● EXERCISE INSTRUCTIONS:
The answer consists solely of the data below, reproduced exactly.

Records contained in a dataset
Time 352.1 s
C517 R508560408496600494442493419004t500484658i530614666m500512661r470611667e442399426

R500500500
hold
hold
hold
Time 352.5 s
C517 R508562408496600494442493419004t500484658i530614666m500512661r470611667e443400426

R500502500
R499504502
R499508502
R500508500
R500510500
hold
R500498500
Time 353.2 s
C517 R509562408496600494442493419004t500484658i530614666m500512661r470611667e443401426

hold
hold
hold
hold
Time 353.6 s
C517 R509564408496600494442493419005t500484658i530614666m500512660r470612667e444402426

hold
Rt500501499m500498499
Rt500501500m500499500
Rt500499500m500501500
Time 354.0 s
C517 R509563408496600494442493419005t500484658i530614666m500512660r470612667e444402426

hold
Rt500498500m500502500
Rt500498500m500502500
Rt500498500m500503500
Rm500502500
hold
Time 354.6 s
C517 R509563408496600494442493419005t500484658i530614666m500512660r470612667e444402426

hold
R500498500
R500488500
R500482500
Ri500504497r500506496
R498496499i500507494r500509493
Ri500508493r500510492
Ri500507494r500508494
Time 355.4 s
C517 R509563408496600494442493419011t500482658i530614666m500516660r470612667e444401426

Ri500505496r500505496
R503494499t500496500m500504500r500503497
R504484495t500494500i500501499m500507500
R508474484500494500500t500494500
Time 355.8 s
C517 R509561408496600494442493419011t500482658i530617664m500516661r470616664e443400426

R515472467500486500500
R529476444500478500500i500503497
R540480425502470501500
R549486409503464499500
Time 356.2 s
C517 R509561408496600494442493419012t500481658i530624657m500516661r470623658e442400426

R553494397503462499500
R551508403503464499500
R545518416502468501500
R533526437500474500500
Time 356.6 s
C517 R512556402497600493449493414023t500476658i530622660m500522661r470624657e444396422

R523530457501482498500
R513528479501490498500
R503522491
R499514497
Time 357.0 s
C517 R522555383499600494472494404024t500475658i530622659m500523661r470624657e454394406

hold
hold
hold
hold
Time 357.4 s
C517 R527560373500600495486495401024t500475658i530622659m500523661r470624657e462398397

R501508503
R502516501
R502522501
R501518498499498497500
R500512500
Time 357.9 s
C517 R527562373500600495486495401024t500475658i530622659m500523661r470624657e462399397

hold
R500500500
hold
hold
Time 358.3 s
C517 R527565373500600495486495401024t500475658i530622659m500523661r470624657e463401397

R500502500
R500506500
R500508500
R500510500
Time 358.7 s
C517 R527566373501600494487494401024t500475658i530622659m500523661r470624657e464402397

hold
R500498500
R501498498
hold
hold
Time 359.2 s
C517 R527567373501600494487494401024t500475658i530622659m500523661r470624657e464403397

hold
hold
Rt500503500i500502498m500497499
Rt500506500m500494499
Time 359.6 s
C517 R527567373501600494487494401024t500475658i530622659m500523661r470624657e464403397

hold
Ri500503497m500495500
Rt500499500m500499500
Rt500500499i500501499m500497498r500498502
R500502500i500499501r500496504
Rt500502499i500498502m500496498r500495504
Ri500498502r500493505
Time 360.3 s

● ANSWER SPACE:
Time 352.1 s
C517 R508560408496600494442493419004t500484658i530614666m500512661r470611667e442399426

R500500500
hold
hold
hold
Time 352.5 s
C517 R508562408496600494442493419004t500484658i530614666m500512661r470611667e443400426

R500502500
R499504502
R499508502
R500508500
R500510500
hold
R500498500
Time 353.2 s
C517 R509562408496600494442493419004t500484658i530614666m500512661r470611667e443401426

hold
hold
hold
hold
Time 353.6 s
C517 R509564408496600494442493419005t500484658i530614666m500512660r470612667e444402426

hold
Rt500501499m500498499
Rt500501500m500499500
Rt500499500m500501500
Time 354.0 s
C517 R509563408496600494442493419005t500484658i530614666m500512660r470612667e444402426

hold
Rt500498500m500502500
Rt500498500m500502500
Rt500498500m500503500
Rm500502500
hold
Time 354.6 s
C517 R509563408496600494442493419005t500484658i530614666m500512660r470612667e444402426

hold
R500498500
R500488500
R500482500
Ri500504497r500506496
R498496499i500507494r500509493
Ri500508493r500510492
Ri500507494r500508494
Time 355.4 s
C517 R509563408496600494442493419011t500482658i530614666m500516660r470612667e444401426

Ri500505496r500505496
R503494499t500496500m500504500r500503497
R504484495t500494500i500501499m500507500
R508474484500494500500t500494500
Time 355.8 s
C517 R509561408496600494442493419011t500482658i530617664m500516661r470616664e443400426

R515472467500486500500
R529476444500478500500i500503497
R540480425502470501500
R549486409503464499500
Time 356.2 s
C517 R509561408496600494442493419012t500481658i530624657m500516661r470623658e442400426

R553494397503462499500
R551508403503464499500
R545518416502468501500
R533526437500474500500
Time 356.6 s
C517 R512556402497600493449493414023t500476658i530622660m500522661r470624657e444396422

R523530457501482498500
R513528479501490498500
R503522491
R499514497
Time 357.0 s
C517 R522555383499600494472494404024t500475658i530622659m500523661r470624657e454394406

hold
hold
hold
hold
Time 357.4 s
C517 R527560373500600495486495401024t500475658i530622659m500523661r470624657e462398397

R501508503
R502516501
R502522501
R501518498499498497500
R500512500
Time 357.9 s
C517 R527562373500600495486495401024t500475658i530622659m500523661r470624657e462399397

hold
R500500500
hold
hold
Time 358.3 s
C517 R527565373500600495486495401024t500475658i530622659m500523661r470624657e463401397

R500502500
R500506500
R500508500
R500510500
Time 358.7 s
C517 R527566373501600494487494401024t500475658i530622659m500523661r470624657e464402397

hold
R500498500
R501498498
hold
hold
Time 359.2 s
C517 R527567373501600494487494401024t500475658i530622659m500523661r470624657e464403397

hold
hold
Rt500503500i500502498m500497499
Rt500506500m500494499
Time 359.6 s
C517 R527567373501600494487494401024t500475658i530622659m500523661r470624657e464403397

hold
Ri500503497m500495500
Rt500499500m500499500
Rt500500499i500501499m500497498r500498502
R500502500i500499501r500496504
Rt500502499i500498502m500496498r500495504
Ri500498502r500493505
Time 360.3 s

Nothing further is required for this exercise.